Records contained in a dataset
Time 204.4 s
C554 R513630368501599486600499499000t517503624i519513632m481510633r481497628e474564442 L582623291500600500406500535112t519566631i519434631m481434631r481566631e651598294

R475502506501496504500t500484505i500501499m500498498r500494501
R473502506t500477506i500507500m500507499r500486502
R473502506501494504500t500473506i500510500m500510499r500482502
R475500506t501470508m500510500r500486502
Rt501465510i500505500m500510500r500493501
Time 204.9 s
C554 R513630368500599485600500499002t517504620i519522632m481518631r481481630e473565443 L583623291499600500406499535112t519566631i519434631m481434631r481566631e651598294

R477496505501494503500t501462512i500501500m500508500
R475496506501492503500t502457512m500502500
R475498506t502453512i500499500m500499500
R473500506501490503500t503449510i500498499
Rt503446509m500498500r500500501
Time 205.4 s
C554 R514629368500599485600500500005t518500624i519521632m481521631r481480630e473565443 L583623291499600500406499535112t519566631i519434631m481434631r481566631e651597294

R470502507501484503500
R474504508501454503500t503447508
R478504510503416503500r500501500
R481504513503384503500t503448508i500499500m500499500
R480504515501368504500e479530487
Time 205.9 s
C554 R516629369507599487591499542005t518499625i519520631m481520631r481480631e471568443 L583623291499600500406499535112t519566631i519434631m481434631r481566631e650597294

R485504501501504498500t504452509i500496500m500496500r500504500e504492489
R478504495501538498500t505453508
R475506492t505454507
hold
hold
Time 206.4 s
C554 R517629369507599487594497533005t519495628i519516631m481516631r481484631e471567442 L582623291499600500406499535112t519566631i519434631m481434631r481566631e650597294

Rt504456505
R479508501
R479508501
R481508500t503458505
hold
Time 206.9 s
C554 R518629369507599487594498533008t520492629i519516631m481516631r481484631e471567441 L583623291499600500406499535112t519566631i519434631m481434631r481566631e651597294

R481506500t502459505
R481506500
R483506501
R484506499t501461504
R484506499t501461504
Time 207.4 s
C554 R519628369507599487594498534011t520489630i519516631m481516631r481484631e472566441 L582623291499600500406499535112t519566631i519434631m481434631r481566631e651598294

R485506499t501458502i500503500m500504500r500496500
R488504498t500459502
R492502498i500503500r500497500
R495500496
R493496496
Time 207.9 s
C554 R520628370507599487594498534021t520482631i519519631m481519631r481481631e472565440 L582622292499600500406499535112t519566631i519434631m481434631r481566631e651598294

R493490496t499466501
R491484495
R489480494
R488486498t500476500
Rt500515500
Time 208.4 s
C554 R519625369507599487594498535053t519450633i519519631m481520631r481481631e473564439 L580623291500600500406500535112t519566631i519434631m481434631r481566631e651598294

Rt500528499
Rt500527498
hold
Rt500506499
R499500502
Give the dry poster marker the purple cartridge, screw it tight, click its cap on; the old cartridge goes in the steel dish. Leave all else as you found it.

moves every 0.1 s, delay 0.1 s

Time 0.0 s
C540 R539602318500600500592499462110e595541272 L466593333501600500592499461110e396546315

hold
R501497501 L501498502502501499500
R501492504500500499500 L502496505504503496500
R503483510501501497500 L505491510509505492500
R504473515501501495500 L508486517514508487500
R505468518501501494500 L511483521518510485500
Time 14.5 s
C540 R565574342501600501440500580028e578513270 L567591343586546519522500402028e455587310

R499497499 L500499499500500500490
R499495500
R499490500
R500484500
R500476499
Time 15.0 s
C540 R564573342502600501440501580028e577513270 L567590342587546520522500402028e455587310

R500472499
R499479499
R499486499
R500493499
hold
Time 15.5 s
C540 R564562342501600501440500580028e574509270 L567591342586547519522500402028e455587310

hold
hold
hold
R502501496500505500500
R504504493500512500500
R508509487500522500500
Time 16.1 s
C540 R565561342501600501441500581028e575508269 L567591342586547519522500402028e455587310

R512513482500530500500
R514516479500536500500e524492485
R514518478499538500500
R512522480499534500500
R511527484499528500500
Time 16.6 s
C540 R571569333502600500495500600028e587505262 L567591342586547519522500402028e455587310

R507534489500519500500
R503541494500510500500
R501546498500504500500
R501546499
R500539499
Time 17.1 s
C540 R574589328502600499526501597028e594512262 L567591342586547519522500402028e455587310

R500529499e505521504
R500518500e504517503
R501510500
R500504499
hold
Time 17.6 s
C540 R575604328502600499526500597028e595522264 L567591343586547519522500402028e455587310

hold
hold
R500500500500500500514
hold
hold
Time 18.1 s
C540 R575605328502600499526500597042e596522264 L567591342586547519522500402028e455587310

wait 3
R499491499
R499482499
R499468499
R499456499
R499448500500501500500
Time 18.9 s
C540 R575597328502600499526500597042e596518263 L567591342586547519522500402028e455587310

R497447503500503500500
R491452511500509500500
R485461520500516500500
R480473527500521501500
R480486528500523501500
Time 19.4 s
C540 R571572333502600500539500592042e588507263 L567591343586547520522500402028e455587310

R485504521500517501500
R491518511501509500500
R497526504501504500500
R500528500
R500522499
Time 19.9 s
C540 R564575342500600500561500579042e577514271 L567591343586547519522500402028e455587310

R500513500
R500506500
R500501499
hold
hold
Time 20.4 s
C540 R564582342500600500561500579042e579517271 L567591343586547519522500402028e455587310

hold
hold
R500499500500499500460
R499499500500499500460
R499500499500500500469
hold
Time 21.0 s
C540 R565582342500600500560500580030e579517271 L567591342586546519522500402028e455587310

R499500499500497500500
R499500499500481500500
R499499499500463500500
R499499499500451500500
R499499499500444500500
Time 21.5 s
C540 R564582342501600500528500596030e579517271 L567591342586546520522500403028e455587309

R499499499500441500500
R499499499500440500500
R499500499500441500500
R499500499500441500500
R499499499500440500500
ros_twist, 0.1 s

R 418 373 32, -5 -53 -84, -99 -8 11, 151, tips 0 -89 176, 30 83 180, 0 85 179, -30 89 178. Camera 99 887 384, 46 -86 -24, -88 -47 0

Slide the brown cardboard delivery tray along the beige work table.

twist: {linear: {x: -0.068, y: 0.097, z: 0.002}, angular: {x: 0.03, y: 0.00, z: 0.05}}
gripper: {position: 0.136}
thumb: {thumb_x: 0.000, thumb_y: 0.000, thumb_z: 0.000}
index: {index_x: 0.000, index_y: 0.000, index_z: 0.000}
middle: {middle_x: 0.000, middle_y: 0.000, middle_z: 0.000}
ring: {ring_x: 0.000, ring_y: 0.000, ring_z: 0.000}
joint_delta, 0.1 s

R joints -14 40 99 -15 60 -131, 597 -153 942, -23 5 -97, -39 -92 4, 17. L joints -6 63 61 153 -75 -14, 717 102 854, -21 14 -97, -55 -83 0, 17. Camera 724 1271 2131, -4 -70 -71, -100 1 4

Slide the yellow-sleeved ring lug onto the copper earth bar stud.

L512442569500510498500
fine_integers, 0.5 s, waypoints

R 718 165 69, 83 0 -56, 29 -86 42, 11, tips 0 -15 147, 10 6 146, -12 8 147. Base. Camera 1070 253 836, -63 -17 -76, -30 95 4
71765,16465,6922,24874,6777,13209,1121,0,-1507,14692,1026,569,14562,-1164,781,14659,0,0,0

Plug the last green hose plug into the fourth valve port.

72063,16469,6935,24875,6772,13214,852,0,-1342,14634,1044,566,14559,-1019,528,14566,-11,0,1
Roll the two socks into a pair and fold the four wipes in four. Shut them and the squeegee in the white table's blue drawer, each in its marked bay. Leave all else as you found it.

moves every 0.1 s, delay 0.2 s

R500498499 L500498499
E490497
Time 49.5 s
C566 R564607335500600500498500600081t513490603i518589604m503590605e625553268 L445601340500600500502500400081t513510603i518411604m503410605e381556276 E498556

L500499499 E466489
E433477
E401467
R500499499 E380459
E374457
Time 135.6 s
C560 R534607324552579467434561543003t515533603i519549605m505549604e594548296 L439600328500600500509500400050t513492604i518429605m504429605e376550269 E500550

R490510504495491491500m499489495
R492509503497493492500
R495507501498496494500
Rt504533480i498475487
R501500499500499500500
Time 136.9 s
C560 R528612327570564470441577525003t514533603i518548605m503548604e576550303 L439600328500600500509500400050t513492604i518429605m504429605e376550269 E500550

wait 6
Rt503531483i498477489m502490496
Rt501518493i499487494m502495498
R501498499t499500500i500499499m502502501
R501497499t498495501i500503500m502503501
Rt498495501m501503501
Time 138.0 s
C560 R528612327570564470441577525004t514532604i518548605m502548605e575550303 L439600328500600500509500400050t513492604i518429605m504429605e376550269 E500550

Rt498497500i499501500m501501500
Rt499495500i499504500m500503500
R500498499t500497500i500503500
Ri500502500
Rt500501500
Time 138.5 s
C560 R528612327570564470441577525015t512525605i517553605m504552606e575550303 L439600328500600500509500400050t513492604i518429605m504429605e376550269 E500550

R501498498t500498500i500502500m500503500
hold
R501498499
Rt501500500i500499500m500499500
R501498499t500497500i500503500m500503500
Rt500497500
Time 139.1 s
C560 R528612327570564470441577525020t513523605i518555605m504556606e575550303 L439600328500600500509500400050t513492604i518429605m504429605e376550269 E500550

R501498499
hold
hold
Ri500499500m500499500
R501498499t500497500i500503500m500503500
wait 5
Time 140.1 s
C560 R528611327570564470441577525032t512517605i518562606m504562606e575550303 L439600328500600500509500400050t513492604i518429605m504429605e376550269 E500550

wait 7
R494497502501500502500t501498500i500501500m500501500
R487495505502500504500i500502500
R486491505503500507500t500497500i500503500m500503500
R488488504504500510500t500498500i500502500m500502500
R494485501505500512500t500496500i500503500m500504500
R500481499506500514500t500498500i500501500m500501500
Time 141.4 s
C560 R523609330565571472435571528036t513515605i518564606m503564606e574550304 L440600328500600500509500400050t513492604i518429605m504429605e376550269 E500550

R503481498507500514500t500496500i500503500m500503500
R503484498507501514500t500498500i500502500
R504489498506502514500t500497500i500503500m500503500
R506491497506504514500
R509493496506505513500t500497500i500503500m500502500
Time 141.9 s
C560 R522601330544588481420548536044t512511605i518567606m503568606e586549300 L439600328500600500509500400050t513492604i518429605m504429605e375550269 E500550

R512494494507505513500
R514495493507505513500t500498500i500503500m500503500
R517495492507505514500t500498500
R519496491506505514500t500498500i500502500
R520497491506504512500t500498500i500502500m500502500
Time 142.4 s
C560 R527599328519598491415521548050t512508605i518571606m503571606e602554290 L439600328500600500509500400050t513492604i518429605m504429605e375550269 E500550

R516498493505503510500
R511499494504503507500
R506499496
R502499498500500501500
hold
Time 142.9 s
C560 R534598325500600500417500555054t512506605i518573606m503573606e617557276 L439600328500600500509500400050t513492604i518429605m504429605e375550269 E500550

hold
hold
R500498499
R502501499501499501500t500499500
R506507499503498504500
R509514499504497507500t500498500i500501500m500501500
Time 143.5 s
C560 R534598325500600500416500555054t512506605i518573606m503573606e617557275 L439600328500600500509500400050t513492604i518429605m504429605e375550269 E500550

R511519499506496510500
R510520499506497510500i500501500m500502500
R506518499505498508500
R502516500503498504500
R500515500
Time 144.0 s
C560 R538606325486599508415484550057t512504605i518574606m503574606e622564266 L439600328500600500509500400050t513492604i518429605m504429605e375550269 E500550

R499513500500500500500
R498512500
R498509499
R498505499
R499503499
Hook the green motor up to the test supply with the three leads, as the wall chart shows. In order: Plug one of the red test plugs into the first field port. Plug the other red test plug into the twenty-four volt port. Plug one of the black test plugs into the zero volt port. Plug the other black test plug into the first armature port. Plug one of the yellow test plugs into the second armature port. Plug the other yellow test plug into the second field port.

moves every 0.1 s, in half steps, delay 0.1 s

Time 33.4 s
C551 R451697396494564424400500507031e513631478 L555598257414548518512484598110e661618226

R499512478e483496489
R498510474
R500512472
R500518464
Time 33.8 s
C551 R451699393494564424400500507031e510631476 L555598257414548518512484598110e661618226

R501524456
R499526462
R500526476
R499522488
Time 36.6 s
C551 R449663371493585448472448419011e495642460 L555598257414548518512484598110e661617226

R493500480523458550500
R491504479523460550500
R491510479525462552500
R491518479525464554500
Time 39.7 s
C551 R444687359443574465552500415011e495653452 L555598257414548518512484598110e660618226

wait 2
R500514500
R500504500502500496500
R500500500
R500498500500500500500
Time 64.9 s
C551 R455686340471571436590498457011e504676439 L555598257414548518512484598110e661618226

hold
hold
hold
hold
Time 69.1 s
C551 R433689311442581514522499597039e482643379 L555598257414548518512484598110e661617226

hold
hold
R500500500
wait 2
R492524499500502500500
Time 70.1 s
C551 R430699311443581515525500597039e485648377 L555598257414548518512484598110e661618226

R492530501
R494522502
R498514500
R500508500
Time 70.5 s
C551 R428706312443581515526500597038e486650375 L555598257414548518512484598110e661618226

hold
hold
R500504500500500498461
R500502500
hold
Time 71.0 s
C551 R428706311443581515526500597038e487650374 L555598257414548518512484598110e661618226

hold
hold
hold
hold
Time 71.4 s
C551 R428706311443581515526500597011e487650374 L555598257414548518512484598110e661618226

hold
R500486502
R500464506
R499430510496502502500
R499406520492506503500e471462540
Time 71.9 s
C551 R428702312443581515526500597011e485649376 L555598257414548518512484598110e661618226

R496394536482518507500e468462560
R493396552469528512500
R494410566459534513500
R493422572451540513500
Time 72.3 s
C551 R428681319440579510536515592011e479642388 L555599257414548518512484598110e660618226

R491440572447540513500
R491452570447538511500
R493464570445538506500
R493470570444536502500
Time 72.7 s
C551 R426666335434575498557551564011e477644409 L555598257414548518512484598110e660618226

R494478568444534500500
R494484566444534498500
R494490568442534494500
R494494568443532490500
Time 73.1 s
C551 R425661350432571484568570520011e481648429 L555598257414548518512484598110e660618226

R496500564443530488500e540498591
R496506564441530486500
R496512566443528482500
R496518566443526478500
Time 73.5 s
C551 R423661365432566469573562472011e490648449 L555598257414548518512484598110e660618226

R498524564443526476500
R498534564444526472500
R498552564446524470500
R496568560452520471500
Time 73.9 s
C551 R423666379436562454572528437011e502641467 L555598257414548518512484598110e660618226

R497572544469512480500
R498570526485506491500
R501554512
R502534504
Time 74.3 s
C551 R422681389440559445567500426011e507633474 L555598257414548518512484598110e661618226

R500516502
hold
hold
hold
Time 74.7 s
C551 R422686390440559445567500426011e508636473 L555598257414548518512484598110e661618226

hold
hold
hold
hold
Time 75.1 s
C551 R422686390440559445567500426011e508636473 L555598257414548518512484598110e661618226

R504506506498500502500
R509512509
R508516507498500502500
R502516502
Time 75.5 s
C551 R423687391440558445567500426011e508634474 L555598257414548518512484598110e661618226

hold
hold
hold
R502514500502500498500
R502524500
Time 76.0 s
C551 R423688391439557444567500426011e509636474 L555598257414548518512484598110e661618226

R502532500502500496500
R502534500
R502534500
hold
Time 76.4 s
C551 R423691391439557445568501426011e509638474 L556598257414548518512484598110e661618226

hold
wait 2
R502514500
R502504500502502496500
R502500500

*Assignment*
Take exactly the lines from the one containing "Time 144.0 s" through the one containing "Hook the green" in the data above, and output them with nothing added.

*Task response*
Time 144.0 s
C560 R538606325486599508415484550057t512504605i518574606m503574606e622564266 L439600328500600500509500400050t513492604i518429605m504429605e375550269 E500550

R499513500500500500500
R498512500
R498509499
R498505499
R499503499
Hook the green motor up to the test supply with the three leads, as the wall chart shows. In order: Plug one of the red test plugs into the first field port. Plug the other red test plug into the twenty-four volt port. Plug one of the black test plugs into the zero volt port. Plug the other black test plug into the first armature port. Plug one of the yellow test plugs into the second armature port. Plug the other yellow test plug into the second field port.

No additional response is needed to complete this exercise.